Newsgroups: comp.ai.nat-lang
Path: cantaloupe.srv.cs.cmu.edu!rochester!udel!gatech!newsxfer.itd.umich.edu!nntp.cs.ubc.ca!unixg.ubc.ca!vanbc.wimsey.com!news.bc.net!newsserver.sfu.ca!fornax!jamie
From: jamie@cs.sfu.ca (Jamie Andrews)
Subject: Re: best parser???
Message-ID: <1994Nov25.183438.23764@cs.sfu.ca>
Organization: Faculty of Applied Science, Simon Fraser University
References: <MAGERMAN.94Nov15175620@platypus.bbn.com> <MAGERMAN.94Nov22110438@snoopy.bbn.com> <3aujei$95g@cantaloupe.srv.cs.cmu.edu> <QOBI.94Nov23151624@qobi.ai>
Date: Fri, 25 Nov 1994 18:34:38 GMT
Lines: 39

In article <QOBI.94Nov23151624@qobi.ai>,
Jeffrey Mark Siskind <Qobi@CS.Toronto.EDU> wrote:
>Precise quantitative evaluation of parser performance on large corpora is a
>misguided enterprise.
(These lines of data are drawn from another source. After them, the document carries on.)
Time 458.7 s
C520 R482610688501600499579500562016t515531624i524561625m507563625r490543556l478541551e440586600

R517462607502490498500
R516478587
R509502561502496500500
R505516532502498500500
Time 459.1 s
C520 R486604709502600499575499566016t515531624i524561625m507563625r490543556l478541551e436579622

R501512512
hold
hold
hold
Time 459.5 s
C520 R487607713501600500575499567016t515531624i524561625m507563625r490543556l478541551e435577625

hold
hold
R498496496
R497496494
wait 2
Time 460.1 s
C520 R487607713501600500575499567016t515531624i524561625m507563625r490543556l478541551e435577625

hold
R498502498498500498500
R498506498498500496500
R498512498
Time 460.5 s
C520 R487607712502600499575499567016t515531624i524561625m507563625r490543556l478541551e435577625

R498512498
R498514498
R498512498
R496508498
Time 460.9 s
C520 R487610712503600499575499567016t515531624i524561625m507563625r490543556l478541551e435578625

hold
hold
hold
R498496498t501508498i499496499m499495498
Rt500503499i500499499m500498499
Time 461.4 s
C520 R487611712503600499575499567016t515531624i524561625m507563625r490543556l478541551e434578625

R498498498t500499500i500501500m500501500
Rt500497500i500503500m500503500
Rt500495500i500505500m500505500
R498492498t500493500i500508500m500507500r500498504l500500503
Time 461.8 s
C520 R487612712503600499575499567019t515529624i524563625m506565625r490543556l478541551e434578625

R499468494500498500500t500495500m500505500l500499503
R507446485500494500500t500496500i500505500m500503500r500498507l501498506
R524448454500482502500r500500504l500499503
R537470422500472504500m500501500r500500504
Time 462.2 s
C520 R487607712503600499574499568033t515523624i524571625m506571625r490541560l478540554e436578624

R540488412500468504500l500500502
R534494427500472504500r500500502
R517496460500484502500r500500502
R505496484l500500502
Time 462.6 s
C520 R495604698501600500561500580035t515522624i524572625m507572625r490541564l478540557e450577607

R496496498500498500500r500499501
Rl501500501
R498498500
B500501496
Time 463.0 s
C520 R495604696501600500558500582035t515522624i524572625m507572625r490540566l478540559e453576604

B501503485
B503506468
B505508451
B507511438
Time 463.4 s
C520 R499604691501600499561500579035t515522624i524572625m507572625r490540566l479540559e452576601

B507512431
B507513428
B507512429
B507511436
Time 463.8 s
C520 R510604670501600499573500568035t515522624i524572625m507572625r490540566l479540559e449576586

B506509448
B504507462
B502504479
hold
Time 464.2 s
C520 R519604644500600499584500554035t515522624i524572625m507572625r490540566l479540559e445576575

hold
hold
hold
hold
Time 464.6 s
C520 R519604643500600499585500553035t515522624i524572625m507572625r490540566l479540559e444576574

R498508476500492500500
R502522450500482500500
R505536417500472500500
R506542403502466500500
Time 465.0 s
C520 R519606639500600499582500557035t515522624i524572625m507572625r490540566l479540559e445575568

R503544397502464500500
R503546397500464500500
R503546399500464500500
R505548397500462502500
The whole notion of `parsing' and `parse tree' is a
>theory internal notion....
>One can only evaluate a system on a task which has a theory independent
>external evaluation criterion.

     This seems to me like a pretty harsh and almost
"behaviourist" approach to evaluation.  No, parse trees do not
exist in the real world, but they capture a lot of the structure
of language.  If a system can parse "rubber baby buggy bumpers"
in the correct way, whatever the underlying theory, then it will
almost certainly be more successful in whatever it has to do
with the phrase than one which doesn't.

     Also, when we evaluate entire systems only along the lines
Jeff suggests, --

>1. what percentage of the time a system gives the desired or useful response
>to a query
>2. what percentage of the time a system finds the desired information
>3. how much editing must one do to the output of a speech-to-text system to
>arrive at the required document entered using speech
>4. how much editing must one to to the output of a machine translation system
>to produce a document that meets certain specified standards

-- we are doomed to always having to build an entire system,
put it into operation on a real task, and do laborious human
measurements in order to evaluate it.  This certainly has its
place if we are making claims for direct applicability of our
systems, but if we are just testing a parser (which is pretty
much guaranteed to be a component of any NL system), some
abstract measurement of parser performance should be very
helpful.

--Jamie.
  jamie@cs.sfu.ca
"Make sure Reality is not twisted after insertion"